Família acusa negligência após morte de jovem que passou por três hospitais na Baixada
Por Santa Portal em 24/11/2025 às 05:00
A família de Nayara Alves Meng, de 28 anos, cobra respostas sobre a morte da jovem após meses de busca por atendimento médico em unidades de São Vicente, Praia Grande e Santos, no litoral de São Paulo. Moradora da Área Continental vicentina, ela morreu na última quarta-feira (19), no Hospital dos Estivadores, após sofrer uma parada cardíaca.

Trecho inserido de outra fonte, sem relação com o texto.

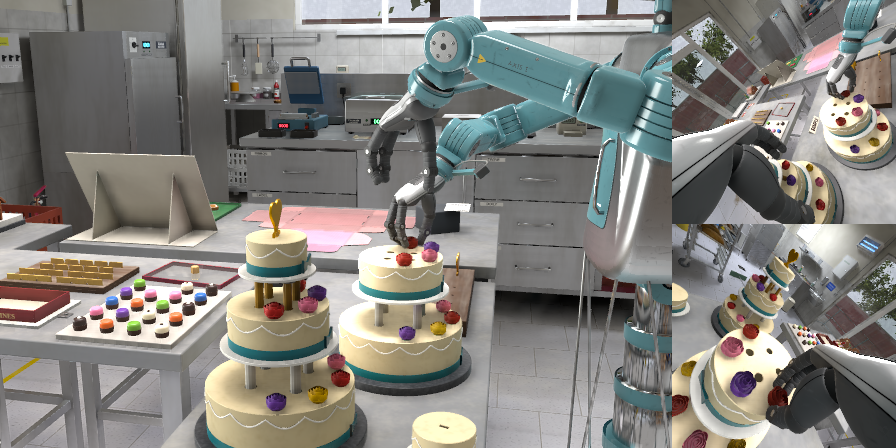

A causa, segundo os últimos laudos, está relacionada à falência do coração em consequência de uma infecção pulmonar que evoluiu para superbactéria, quadro agravado, segundo a família, pela demora em obter diagnóstico preciso e pelo uso contínuo e desordenado de antibióticos ao longo de sete meses.
A irmã, Talita Leôncio Meng, afirma que a cronologia de erros e omissões começou ainda em março, quando Nayara, até então saudável, apresentou tosse persistente, febre e dificuldade para respirar. “Ela já não usava vape (cigarro eletrônico) desde o início da tosse. Tratava tudo como gripe. Mas as idas aos prontos-socorros só resultavam em receitas trocadas a cada consulta”, diz.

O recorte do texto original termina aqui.